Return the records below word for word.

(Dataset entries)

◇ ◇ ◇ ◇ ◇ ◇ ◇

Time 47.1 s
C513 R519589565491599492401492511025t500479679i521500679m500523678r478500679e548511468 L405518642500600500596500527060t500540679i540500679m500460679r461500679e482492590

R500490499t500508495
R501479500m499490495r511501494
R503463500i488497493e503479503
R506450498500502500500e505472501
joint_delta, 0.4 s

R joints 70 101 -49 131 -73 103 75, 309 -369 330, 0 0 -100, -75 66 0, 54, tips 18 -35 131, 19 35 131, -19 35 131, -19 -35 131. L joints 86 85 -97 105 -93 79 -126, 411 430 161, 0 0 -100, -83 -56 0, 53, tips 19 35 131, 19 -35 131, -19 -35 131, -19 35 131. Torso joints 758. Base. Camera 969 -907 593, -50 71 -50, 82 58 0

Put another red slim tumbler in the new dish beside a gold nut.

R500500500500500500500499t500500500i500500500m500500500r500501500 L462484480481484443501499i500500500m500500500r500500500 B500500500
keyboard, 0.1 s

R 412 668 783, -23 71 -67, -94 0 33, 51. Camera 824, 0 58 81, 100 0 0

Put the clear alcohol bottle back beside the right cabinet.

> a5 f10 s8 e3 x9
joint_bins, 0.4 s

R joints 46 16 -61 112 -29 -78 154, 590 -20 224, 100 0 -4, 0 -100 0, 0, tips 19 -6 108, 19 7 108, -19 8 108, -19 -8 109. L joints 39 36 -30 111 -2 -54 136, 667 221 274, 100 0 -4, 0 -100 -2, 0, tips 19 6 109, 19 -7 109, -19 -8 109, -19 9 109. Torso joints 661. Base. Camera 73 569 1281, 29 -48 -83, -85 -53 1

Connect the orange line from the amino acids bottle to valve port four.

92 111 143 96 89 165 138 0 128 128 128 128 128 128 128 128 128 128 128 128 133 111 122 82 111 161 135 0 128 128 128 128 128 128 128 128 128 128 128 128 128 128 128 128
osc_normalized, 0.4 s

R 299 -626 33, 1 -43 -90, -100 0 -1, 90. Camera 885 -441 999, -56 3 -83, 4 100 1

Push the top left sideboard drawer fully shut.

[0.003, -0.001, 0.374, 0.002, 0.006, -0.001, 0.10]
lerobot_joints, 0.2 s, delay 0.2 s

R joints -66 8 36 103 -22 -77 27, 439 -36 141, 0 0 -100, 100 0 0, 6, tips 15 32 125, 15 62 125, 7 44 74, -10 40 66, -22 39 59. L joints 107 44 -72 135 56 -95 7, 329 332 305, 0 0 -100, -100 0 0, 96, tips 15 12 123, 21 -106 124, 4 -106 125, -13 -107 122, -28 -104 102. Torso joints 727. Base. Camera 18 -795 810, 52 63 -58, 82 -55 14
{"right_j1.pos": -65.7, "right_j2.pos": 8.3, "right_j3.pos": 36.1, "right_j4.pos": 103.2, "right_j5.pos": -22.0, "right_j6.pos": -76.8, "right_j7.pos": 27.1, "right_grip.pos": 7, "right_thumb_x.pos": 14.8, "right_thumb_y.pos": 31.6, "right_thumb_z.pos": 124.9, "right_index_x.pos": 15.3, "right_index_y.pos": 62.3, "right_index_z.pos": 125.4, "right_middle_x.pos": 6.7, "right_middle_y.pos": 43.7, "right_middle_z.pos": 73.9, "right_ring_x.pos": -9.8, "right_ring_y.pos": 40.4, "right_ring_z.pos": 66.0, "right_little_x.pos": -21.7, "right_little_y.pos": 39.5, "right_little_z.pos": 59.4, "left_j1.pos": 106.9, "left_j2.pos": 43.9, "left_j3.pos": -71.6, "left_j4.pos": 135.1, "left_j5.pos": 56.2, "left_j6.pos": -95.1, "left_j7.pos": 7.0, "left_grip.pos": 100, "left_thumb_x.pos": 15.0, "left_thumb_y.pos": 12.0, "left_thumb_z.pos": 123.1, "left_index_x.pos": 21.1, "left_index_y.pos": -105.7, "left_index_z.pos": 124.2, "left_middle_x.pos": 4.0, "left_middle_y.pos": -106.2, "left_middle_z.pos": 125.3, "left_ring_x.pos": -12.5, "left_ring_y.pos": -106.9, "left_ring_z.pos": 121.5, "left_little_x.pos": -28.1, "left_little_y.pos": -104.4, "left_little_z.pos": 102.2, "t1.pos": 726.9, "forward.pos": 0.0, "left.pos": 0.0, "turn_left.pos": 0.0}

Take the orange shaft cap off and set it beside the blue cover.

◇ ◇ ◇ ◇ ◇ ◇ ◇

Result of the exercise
Time 47.1 s
C513 R519589565491599492401492511025t500479679i521500679m500523678r478500679e548511468 L405518642500600500596500527060t500540679i540500679m500460679r461500679e482492590

R500490499t500508495
R501479500m499490495r511501494
R503463500i488497493e503479503
R506450498500502500500e505472501
joint_delta, 0.4 s

R joints 70 101 -49 131 -73 103 75, 309 -369 330, 0 0 -100, -75 66 0, 54, tips 18 -35 131, 19 35 131, -19 35 131, -19 -35 131. L joints 86 85 -97 105 -93 79 -126, 411 430 161, 0 0 -100, -83 -56 0, 53, tips 19 35 131, 19 -35 131, -19 -35 131, -19 35 131. Torso joints 758. Base. Camera 969 -907 593, -50 71 -50, 82 58 0

Put another red slim tumbler in the new dish beside a gold nut.

R500500500500500500500499t500500500i500500500m500500500r500501500 L462484480481484443501499i500500500m500500500r500500500 B500500500
keyboard, 0.1 s

R 412 668 783, -23 71 -67, -94 0 33, 51. Camera 824, 0 58 81, 100 0 0

Put the clear alcohol bottle back beside the right cabinet.

> a5 f10 s8 e3 x9
joint_bins, 0.4 s

R joints 46 16 -61 112 -29 -78 154, 590 -20 224, 100 0 -4, 0 -100 0, 0, tips 19 -6 108, 19 7 108, -19 8 108, -19 -8 109. L joints 39 36 -30 111 -2 -54 136, 667 221 274, 100 0 -4, 0 -100 -2, 0, tips 19 6 109, 19 -7 109, -19 -8 109, -19 9 109. Torso joints 661. Base. Camera 73 569 1281, 29 -48 -83, -85 -53 1

Connect the orange line from the amino acids bottle to valve port four.

92 111 143 96 89 165 138 0 128 128 128 128 128 128 128 128 128 128 128 128 133 111 122 82 111 161 135 0 128 128 128 128 128 128 128 128 128 128 128 128 128 128 128 128
osc_normalized, 0.4 s

R 299 -626 33, 1 -43 -90, -100 0 -1, 90. Camera 885 -441 999, -56 3 -83, 4 100 1

Push the top left sideboard drawer fully shut.

[0.003, -0.001, 0.374, 0.002, 0.006, -0.001, 0.10]
lerobot_joints, 0.2 s, delay 0.2 s

R joints -66 8 36 103 -22 -77 27, 439 -36 141, 0 0 -100, 100 0 0, 6, tips 15 32 125, 15 62 125, 7 44 74, -10 40 66, -22 39 59. L joints 107 44 -72 135 56 -95 7, 329 332 305, 0 0 -100, -100 0 0, 96, tips 15 12 123, 21 -106 124, 4 -106 125, -13 -107 122, -28 -104 102. Torso joints 727. Base. Camera 18 -795 810, 52 63 -58, 82 -55 14
{"right_j1.pos": -65.7, "right_j2.pos": 8.3, "right_j3.pos": 36.1, "right_j4.pos": 103.2, "right_j5.pos": -22.0, "right_j6.pos": -76.8, "right_j7.pos": 27.1, "right_grip.pos": 7, "right_thumb_x.pos": 14.8, "right_thumb_y.pos": 31.6, "right_thumb_z.pos": 124.9, "right_index_x.pos": 15.3, "right_index_y.pos": 62.3, "right_index_z.pos": 125.4, "right_middle_x.pos": 6.7, "right_middle_y.pos": 43.7, "right_middle_z.pos": 73.9, "right_ring_x.pos": -9.8, "right_ring_y.pos": 40.4, "right_ring_z.pos": 66.0, "right_little_x.pos": -21.7, "right_little_y.pos": 39.5, "right_little_z.pos": 59.4, "left_j1.pos": 106.9, "left_j2.pos": 43.9, "left_j3.pos": -71.6, "left_j4.pos": 135.1, "left_j5.pos": 56.2, "left_j6.pos": -95.1, "left_j7.pos": 7.0, "left_grip.pos": 100, "left_thumb_x.pos": 15.0, "left_thumb_y.pos": 12.0, "left_thumb_z.pos": 123.1, "left_index_x.pos": 21.1, "left_index_y.pos": -105.7, "left_index_z.pos": 124.2, "left_middle_x.pos": 4.0, "left_middle_y.pos": -106.2, "left_middle_z.pos": 125.3, "left_ring_x.pos": -12.5, "left_ring_y.pos": -106.9, "left_ring_z.pos": 121.5, "left_little_x.pos": -28.1, "left_little_y.pos": -104.4, "left_little_z.pos": 102.2, "t1.pos": 726.9, "forward.pos": 0.0, "left.pos": 0.0, "turn_left.pos": 0.0}

Take the orange shaft cap off and set it beside the blue cover.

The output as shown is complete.